Nel 1961 Hannah Arendt andò a seguire a Gerusalemme come corrispondente del The New Yorker il processo contro Adolf Eichmann (uno dei comandanti delle SS responsabili dell’organizzazione della cosiddetta “soluzione finale”,) e scrisse per la prima volta della «banalità del male». Ne ricavò poi un libro uscito negli Stati Uniti nel 1963 e in Italia nel 1964, pubblicato da Feltrinelli, La banalità del male. Eichmann a Gerusalemme, che scatenò polemiche violentissime.
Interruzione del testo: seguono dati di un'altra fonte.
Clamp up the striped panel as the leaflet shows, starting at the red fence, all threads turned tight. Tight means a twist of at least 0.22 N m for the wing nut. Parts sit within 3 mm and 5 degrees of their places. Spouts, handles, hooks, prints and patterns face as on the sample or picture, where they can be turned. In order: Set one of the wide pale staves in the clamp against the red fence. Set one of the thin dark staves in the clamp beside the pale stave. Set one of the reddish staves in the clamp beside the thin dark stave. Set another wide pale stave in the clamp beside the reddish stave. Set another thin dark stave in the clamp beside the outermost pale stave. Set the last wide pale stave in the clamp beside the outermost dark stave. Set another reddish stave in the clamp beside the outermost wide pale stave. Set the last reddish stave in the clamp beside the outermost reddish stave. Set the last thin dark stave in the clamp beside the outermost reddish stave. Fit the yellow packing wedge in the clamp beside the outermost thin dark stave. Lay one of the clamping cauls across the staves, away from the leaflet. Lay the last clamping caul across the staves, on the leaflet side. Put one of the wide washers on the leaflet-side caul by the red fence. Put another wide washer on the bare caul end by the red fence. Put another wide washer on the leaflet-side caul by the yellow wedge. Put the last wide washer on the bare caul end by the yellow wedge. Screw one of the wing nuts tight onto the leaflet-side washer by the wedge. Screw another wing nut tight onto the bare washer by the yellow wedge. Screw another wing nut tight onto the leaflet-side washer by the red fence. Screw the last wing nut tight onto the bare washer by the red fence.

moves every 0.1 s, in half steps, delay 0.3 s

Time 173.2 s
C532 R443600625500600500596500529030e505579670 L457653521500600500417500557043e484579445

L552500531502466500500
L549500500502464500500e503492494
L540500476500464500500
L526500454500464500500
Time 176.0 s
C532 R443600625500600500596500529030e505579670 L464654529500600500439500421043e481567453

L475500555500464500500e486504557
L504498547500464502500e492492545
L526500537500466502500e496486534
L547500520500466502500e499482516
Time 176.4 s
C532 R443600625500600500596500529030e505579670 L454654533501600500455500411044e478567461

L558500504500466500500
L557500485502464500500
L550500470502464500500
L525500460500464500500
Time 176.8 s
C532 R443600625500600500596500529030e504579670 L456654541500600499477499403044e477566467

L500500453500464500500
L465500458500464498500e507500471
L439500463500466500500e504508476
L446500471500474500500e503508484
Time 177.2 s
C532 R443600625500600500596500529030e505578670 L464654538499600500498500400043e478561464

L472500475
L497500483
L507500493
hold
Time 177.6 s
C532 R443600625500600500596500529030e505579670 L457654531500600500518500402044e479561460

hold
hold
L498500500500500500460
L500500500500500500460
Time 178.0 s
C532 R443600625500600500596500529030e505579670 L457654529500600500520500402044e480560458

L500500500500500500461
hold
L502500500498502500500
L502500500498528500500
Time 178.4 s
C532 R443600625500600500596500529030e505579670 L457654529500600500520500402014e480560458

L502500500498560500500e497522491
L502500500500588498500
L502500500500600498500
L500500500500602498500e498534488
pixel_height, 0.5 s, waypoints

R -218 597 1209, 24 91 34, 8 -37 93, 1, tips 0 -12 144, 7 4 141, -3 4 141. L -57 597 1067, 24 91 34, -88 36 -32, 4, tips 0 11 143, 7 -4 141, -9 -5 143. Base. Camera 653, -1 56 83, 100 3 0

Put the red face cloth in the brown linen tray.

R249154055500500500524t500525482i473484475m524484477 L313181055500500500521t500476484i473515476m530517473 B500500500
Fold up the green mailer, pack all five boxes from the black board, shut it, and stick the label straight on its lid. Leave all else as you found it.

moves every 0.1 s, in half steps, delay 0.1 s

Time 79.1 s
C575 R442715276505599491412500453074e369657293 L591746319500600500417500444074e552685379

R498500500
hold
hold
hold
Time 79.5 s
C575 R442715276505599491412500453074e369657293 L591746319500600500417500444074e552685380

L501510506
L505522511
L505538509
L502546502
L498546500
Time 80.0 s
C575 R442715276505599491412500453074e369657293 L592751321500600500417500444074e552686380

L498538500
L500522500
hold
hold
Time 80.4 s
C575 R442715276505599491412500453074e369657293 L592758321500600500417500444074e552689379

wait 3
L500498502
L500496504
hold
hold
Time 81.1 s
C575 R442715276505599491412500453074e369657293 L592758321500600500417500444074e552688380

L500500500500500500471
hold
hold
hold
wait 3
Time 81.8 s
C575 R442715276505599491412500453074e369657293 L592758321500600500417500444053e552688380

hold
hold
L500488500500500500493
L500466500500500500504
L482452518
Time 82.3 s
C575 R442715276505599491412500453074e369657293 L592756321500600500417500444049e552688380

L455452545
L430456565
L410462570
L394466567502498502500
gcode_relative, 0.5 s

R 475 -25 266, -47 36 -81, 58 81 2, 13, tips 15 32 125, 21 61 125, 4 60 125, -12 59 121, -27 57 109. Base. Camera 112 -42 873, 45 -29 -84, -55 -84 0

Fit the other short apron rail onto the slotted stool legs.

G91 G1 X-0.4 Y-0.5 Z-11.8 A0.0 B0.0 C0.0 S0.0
Sono passati 60 anni da quel libro che, insieme agli altri scritti della Arendt, rappresenta uno dei pilastri del pensiero del Ventesimo secolo, con ancora una grande attualità.
Una persona può fare del male senza essere malvagia?
Era questa la domanda ultima che si poneva Hannah Arendt nel suo saggio La banalità del male, considerato oggi una delle pietre miliari della Storia del pensiero del Novecento, scritto a partire dal processo in Israele contro il gerarca nazista Adolf Eichmann: uno dei comandanti delle SS responsabili dell’organizzazione della cosiddetta “soluzione finale” per l’eliminazione degli ebrei. Ad Alphaville ne abbiamo parlato con la filosofa politica Simona Forti, docente alla Normale di Pisa, autrice del libro I nuovi demoni. Ripensare oggi male e potere, partendo dall’elaborazione di Arendt per arrivare fino ai nostri giorni.